The speaker said he told the president that the House would look at the issues included in the Senate package, such as foreign assistance to Ukraine, Israel, and the Indo-Pacific.
Johnson stressed the need to secure the southern border.
He reiterated that the president can take unilateral action to secure the border.
“It’s time for action. It is a catastrophe, and it must stop,” said Johnson. “And we will get the government funded, and we'll keep working on that.”
—Jackson Richman
WHAT’S HAPPENING
- Hunter Biden appears at a closed-door deposition before House impeachment investigators.
- The Supreme Court will hear the case of Garland v. Cargill, which concerns whether a bump stock transforms a semiautomatic firearm into the type of “machine gun” prohibited under federal law.
- Agriculture Secretary Tom Vilsack testifies before Senate Agriculture Committee
The Biden administration is looking to have land as big as 55 million acres for solar farms, reports The Epoch Times’ Kevin Stocklin.
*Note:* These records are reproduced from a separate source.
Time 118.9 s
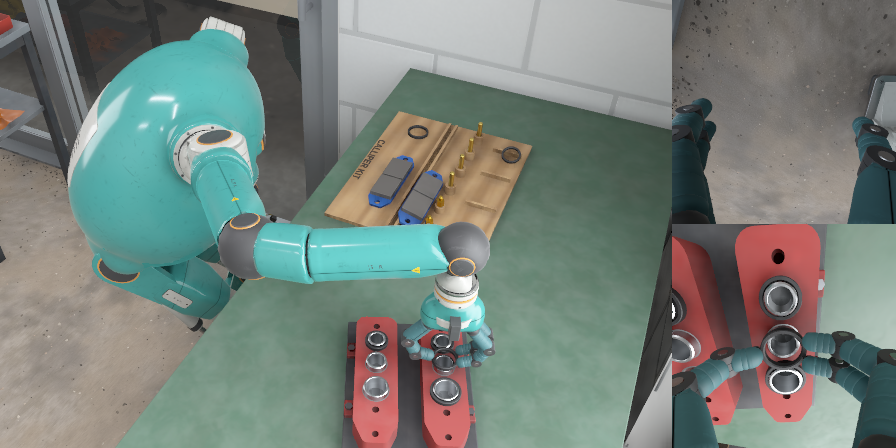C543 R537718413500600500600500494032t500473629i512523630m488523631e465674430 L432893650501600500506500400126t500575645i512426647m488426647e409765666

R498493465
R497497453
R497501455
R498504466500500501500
This is an initiative by the Bureau of Land Management called the Western Solar Plan.
Aides to Senate Minority Leader Mitch McConnell and former President Donald Trump are discussing a possible endorsement of the latter by the former, reports the New York Times McConnell and Trump have an acrimonious relationship and have not talked since 2020. A McConnell endorsement would seal the deal for Trump in getting the endorsements of every member of the congressional GOP leadership.
A former attorney for Nathan Wade—one of the prosecutors in Fulton County, Georgia, who allegedly had a personal relationship with District Attorney Fani Willis—sought to clear the air amid allegations he misled defense attorneys about the relationship, reports The Epoch Times’ Catherine Yang.
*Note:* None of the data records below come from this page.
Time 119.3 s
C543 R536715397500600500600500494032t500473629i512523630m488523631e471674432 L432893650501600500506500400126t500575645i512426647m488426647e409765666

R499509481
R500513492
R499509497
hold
Longshot GOP candidate Ryan Binkley dropped out of the race yesterday, reports The Epoch Times’ Savannah Pointer. The businessman and pastor announced his support for Trump.
The U.S. Army is cutting 24,000 job openings as it looks to fix its recruiting struggles, reports NTD News’ Ryan Morgan. This will result in a 5 percent reduction in its ranks by federal fiscal year 2029.